I jerked out of my seat, shocked. I called for the nurse; she took Mother away, letting her believe she was going off to prepare for the viscount’s arrival, giving me an apologetic look. “This has just started,” she said quietly to me. “It’s been reported to the doctors. A spell of rest seems to help.”
I stared at Mother’s retreating back in its faded gingham dress. “I’ll come back . . .” I meant to say soon, but I realized that I was traveling to Wych Elm House tomorrow and had no idea when I’d be back again. “I’ll come back.” Mother did not acknowledge me.

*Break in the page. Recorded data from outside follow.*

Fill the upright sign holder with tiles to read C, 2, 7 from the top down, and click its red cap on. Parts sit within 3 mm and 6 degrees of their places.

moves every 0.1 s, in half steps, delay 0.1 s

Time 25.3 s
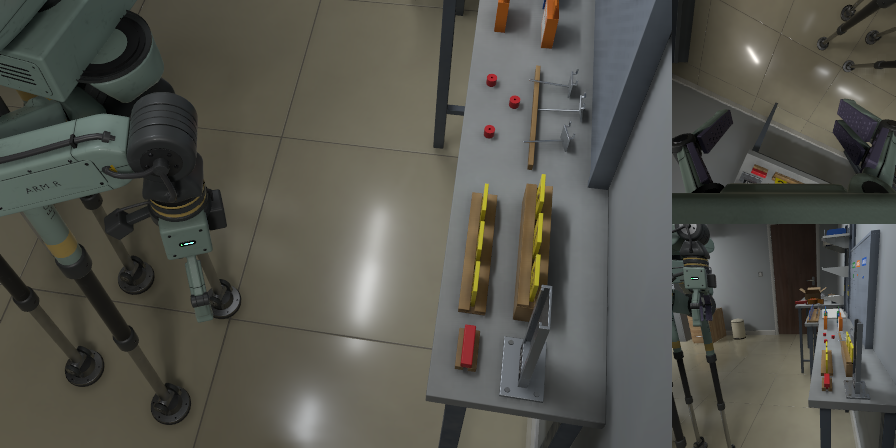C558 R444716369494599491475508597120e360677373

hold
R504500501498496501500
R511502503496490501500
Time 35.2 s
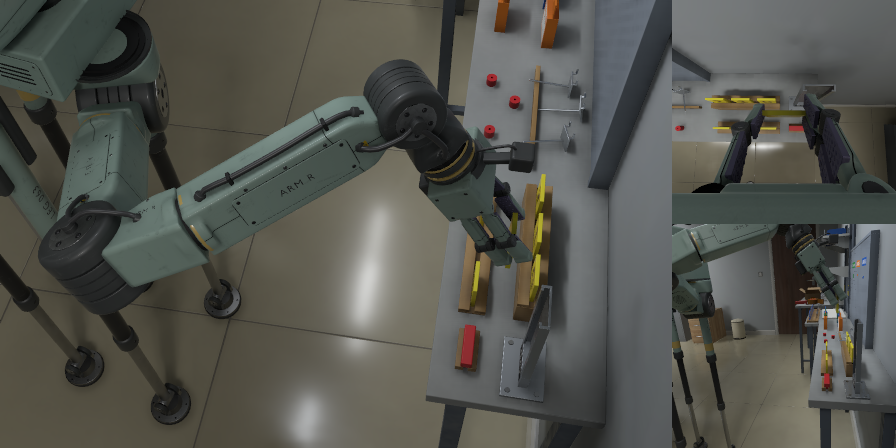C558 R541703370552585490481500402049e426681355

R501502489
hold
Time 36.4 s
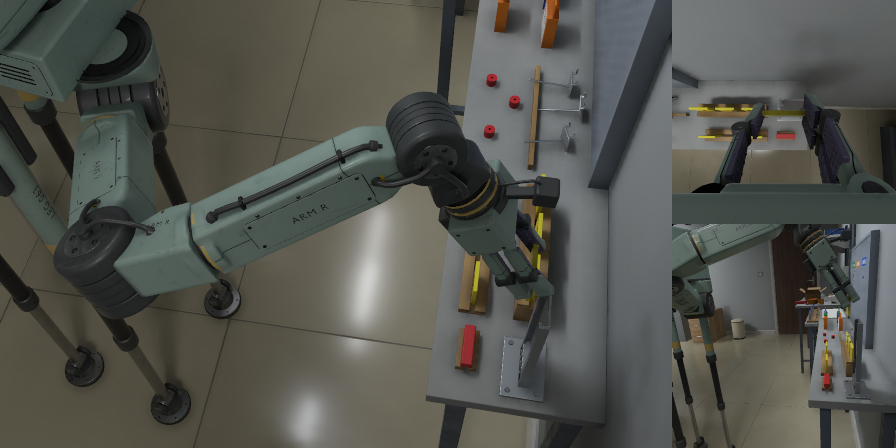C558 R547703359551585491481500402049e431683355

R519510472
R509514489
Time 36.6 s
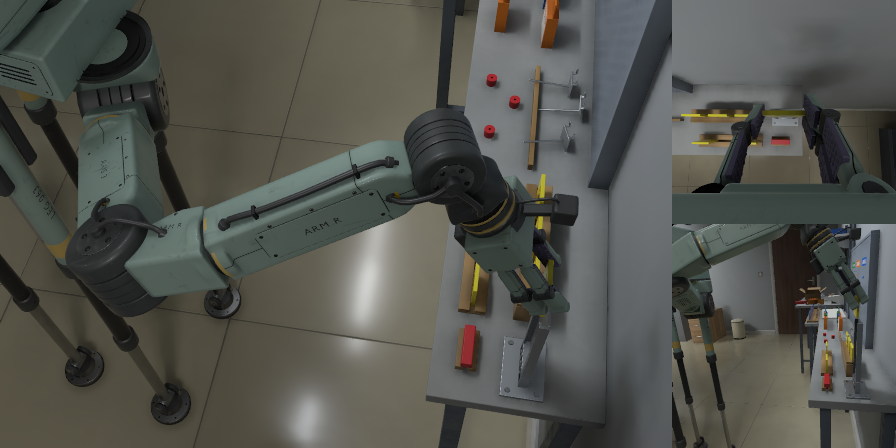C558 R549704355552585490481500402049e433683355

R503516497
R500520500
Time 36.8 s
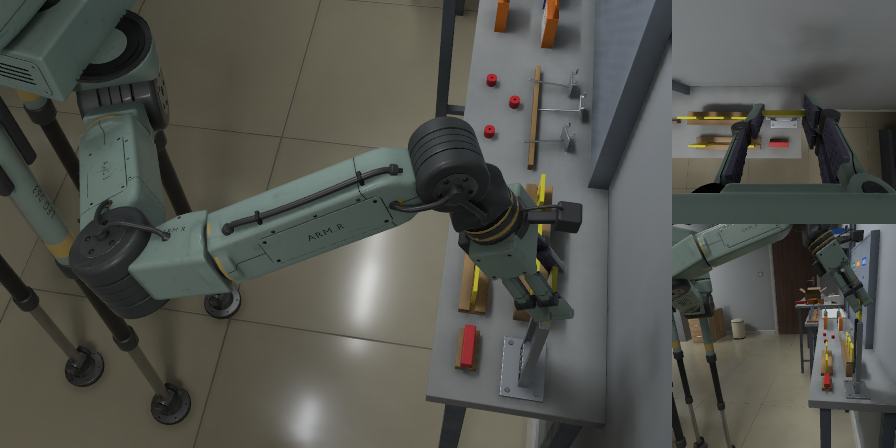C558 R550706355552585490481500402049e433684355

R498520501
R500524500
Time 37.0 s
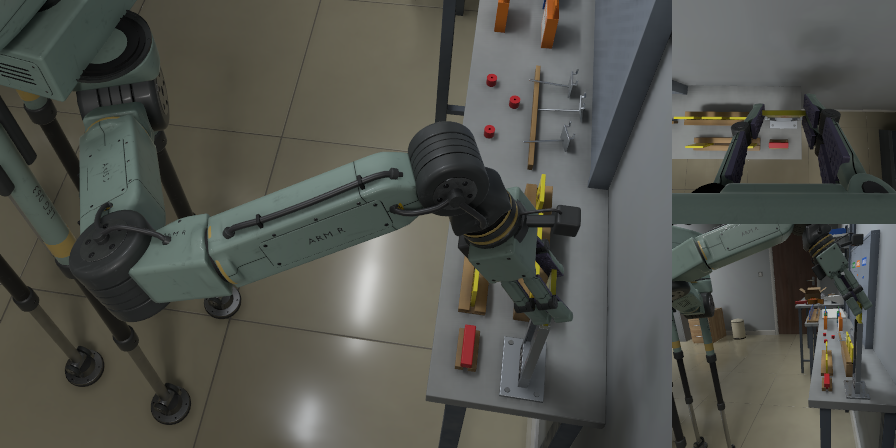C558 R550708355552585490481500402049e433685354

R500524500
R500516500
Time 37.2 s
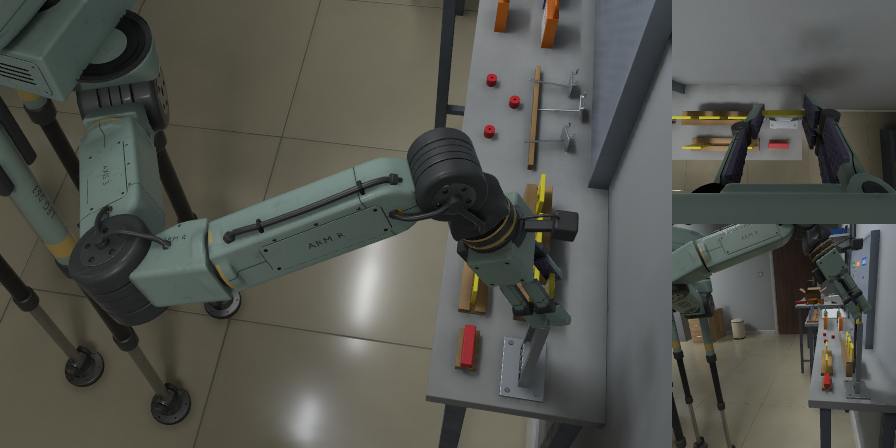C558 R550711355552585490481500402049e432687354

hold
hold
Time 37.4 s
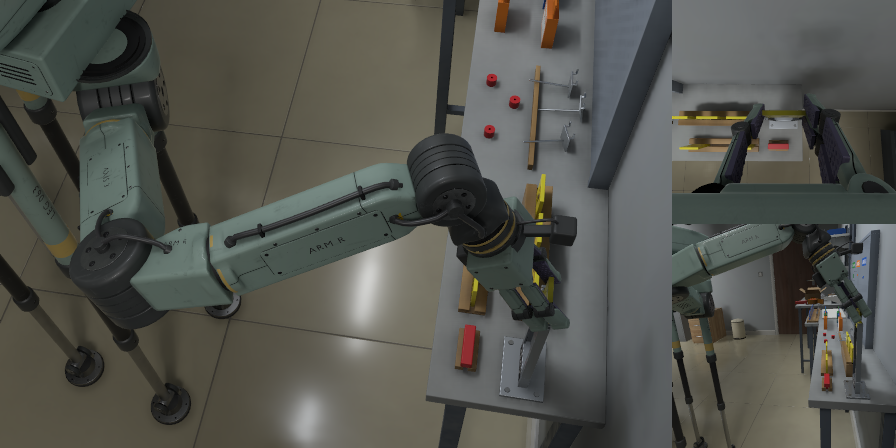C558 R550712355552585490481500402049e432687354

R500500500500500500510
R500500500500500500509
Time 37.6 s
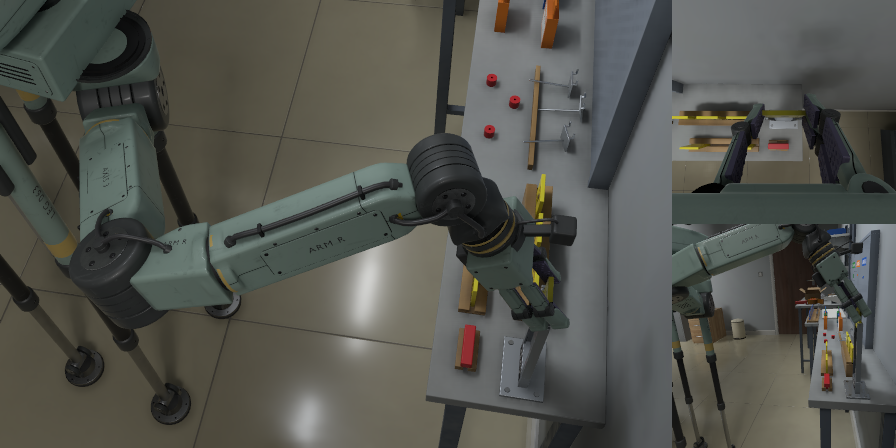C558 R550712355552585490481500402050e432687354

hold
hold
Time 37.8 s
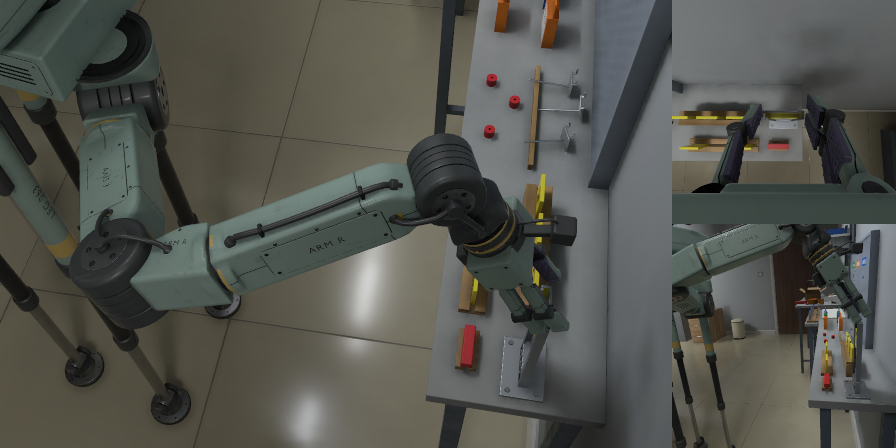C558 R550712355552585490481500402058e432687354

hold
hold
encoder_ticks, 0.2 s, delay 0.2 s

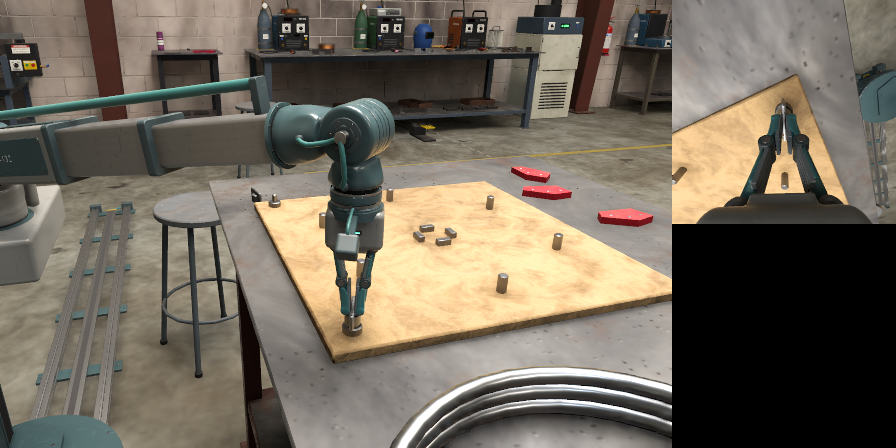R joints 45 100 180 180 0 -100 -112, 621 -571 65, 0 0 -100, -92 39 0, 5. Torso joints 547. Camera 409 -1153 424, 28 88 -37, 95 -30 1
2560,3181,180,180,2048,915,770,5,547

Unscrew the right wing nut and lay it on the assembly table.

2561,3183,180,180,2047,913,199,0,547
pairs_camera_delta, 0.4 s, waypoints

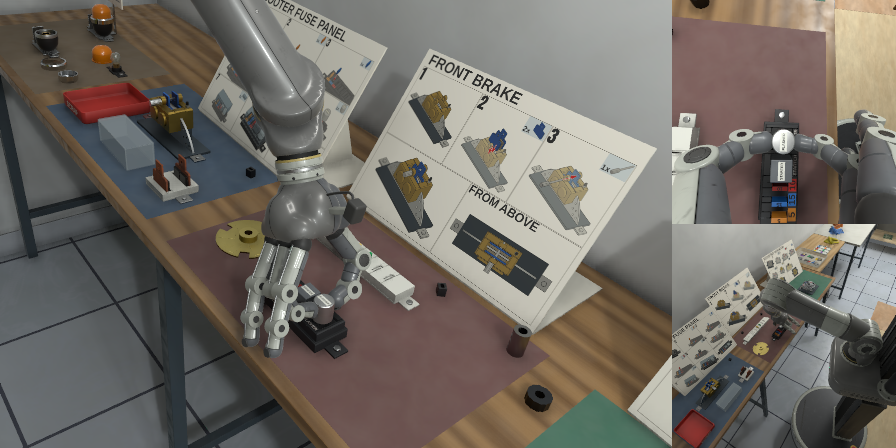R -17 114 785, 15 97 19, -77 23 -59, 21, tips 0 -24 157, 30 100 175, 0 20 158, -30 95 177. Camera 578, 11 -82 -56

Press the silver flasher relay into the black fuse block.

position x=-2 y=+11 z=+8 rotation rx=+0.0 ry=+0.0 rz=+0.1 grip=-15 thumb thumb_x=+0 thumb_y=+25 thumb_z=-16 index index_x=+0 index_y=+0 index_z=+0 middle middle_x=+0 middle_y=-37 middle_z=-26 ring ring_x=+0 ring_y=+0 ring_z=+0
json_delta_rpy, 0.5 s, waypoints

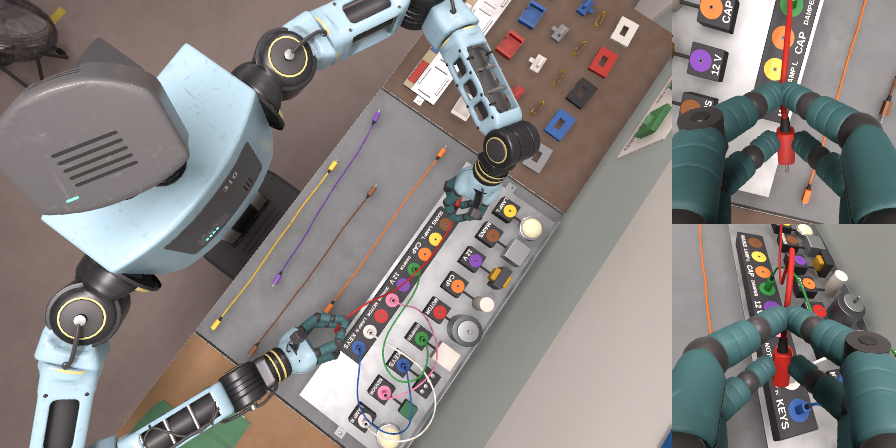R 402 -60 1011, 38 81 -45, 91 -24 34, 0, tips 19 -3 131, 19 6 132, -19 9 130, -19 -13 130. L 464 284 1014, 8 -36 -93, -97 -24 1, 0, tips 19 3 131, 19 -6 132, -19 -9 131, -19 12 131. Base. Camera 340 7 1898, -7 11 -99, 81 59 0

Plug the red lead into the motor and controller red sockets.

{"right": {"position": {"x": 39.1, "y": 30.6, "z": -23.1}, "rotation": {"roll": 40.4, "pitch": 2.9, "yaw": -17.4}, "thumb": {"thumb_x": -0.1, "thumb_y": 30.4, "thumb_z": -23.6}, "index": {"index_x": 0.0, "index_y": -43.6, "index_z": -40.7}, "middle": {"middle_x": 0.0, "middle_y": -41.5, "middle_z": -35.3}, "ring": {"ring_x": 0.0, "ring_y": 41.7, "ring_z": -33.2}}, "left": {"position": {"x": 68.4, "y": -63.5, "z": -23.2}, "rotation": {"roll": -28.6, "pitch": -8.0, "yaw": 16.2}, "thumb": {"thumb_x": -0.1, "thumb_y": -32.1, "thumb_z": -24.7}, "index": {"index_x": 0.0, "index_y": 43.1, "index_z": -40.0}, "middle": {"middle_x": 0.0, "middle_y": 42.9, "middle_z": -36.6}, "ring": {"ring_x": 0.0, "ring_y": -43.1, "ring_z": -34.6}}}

Outside, I turned my steps toward the small hotel where I always stayed during my visits to Mother, erasing the hospital smells with the brisk outside air and listening to the birds chatter their end-of-day conversation. I had gone several blocks when a wave of sweaty, nauseated feeling came over me, so fierce it made me dizzy, my eyes burning with tears. I stopped and sat on a bench, sagging like a wilting plant. I was twenty-six, and in that suffocating cloud of sadness I felt that I had no fight left in me. I felt like an old woman.
Surprisingly, it was Dottie’s face that came into my mind, her eyes narrowed, her mouth expressing disgust with only the slightest movement of her thin lips. Pay attention, Manders. Look sharp. No girl ever got anywhere by sitting and moping on a public bench. I made a low sound of self-pity, but I straightened and leaned against the back of my seat, watching the few passersby and taking a deep breath. What was there to do, after all? Quit being Jo Manders, nee Christopher, of no fixed address? There was no way to resign. One’s mother went mad, and one’s husband leaped from a plane into thin air, and one simply got on with it.
I went back to my hotel, where I drank a cup of tea, lay on the narrow bed in my underwear, and read D. H. Lawrence by lamplight until I fell asleep. The next morning, I took the train to London.
Dottie met me at the station, wearing a new suit—an olive green skirt and matching coat with gold buttons, like a military uniform. She gave me one of her hard, appraising glances, taking in my gray wool skirt, my cream blouse with its wide collar, the light gray cardigan trimmed with satin that I’d tossed over it. Her gaze narrowed on my dark curls, which escaped from their knot no matter how hard I tried, my scrubbed-clean face, my impassive expression. She nearly dismissed me as usual without comment, but almost grudgingly, something made her say, “She is well?”
I hid my shock and shrugged. “As well as can be expected.”
Something thoughtful flickered across Dottie’s gaze, but she shut it down quickly and looked away, snatching up her handbag as if I’d made to steal it. “Come along, Manders,” she said. “The car is waiting.”
CHAPTER THREE
Dottie had a car and driver to take us to Sussex. I must have been more exhausted than I thought, because I fell asleep almost instantly, the warmth and the hum of the motor sending me into oblivion. I awoke slouched into the corner of my seat, my arms crossed, hugging my cardigan to my body. Dottie was sitting upright, a leather notebook across her lap, going through a stack of papers with a pen in her hand.
“We will be at Wych Elm House in just under thirty minutes,” she said to me as my eyes opened, though she had not looked at me. She checked the watch on her narrow wrist and reconfirmed to herself. “My husband, Robert, will be there. He has come home for Martin’s return.”
I sat up in silent surprise. In the months I had traveled with Dottie, she had never mentioned a husband. Logic dictated she must have one, of course, since she had children, but he had never once figured in the conversation, even in passing. I had assumed him long dead.
Dottie stared at the seat back in front of her, searching in her brain for something. Her jaw flexed and her hand twitched on the pages. “I cannot emphasize enough, Manders,” she said slowly, “that you must behave properly at Wych Elm House.”
I rubbed a hand over my eyes, wondering what in the world she was getting at. “I always behave properly,” I replied. “I’ve never given you cause to complain.”
“Don’t be a fool, Manders,” she snapped. “We are not in Europe anymore.”
I stared at her, trying to parse her meaning. Was she implying I had loose morals? People sometimes did, because of Mother. I opened my mouth to protest, offended, but stopped, watching her.